Show Author's information Xiaofei WangXiaowen ChengHuiling LiuXiaohuan MuHao Zheng,( )
National Engineering Technology Research Center for Fruit and Vegetable Processing, Key Open Laboratory of Fruit and Vegetable Processing, Ministry of Agriculture and Rural Affairs, Beijing Key Laboratory of Food Non-Thermal Processing, College of Food Science and Nutritional Engineering, China Agricultural University, Beijing 100083, China

Peer review under responsibility of Tsinghua University Press.

Abstract

Due to the complex natures of dietary food components, it is difficult to elucidate how the compounds affect host health.
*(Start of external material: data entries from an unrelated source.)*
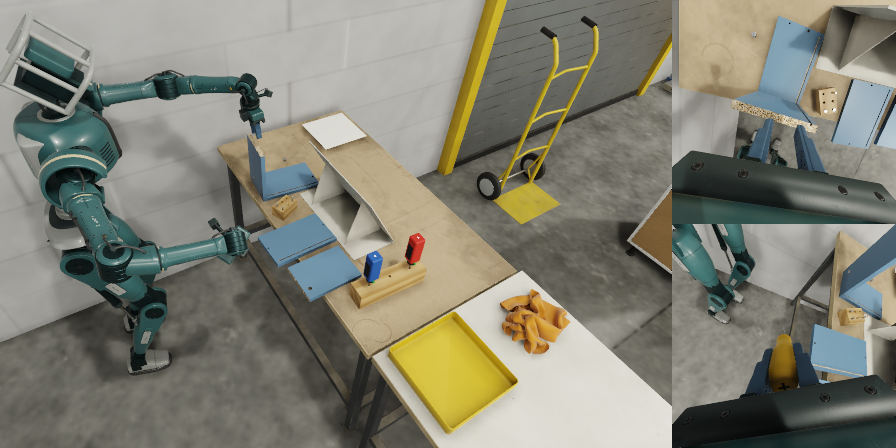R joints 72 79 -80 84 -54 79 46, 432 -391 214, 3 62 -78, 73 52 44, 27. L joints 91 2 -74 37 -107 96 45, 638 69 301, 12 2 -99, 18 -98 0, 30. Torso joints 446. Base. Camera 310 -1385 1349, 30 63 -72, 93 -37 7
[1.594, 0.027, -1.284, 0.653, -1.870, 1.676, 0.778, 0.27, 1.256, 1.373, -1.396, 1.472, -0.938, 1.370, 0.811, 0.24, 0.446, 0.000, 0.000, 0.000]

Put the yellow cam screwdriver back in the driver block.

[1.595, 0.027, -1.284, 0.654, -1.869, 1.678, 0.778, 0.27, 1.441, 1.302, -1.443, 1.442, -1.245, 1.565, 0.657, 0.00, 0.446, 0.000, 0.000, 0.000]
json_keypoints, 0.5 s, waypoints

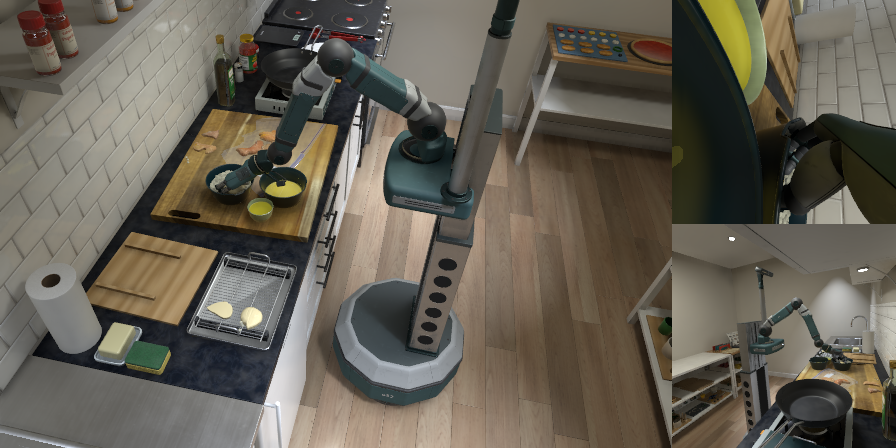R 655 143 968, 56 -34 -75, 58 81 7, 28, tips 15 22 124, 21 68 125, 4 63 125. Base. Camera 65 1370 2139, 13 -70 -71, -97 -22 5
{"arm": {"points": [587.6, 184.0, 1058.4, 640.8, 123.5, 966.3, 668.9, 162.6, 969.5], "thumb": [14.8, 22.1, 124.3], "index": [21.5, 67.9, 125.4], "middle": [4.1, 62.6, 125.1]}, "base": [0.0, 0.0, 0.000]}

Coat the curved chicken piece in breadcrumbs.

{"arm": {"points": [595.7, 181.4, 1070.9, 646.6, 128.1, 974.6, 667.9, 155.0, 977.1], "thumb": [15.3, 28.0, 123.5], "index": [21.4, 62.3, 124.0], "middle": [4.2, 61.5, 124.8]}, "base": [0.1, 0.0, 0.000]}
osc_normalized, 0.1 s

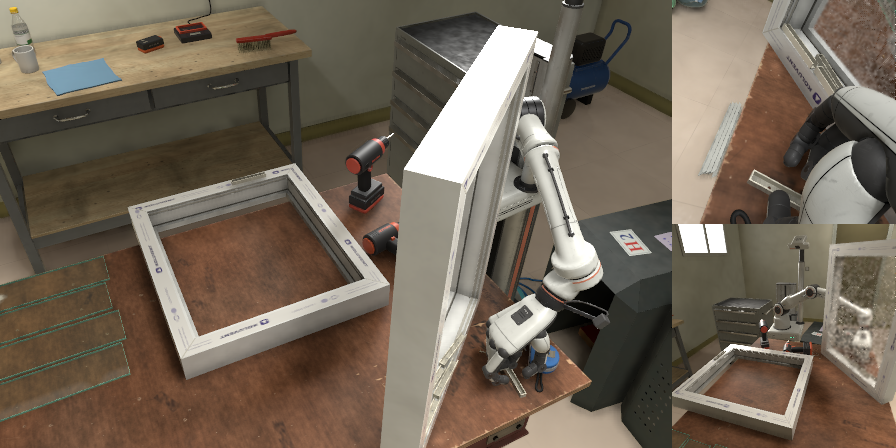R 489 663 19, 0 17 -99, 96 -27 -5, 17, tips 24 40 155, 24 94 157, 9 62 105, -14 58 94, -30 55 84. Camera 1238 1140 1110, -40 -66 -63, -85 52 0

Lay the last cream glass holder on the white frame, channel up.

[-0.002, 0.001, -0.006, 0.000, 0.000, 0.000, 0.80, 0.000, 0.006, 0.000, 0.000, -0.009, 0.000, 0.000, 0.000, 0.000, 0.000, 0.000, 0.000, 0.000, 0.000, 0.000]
Dietary food often selectively presents its mechanism of action on different cell types, and participates in the modulation of targeted cells and their microenvironments within organs. However, the limitations of traditional in vitro assays or in vivo animal experiments cannot comprehensively examine cellular heterogeneity and the tissue-biased influences. Single-cell RNA sequencing (scRNA-seq) has emerged as an indispensable methodology to decompose tissues into different cell types for the demonstration of transcriptional profiles of individual cells. ScRNA-seq applications has been summarized on three typical organs (brain, liver, kidney), and two representative immune-and tumor related health problems. The everincreasing role of scRNA-seq in dietary food research with further improvement can provide sub-cellular information and the coupling between other cellular modalities. In this review, we propose utilizing scRNAseq to more effectively capture the subtle and complex effects of food chemicals, and how they may lead to health problems at single-cell resolution. This novel technique will be valuable to elucidate the underlying mechanism of both the health benefits of food nutrients and the detrimental consequences food toxicants at the cellular level.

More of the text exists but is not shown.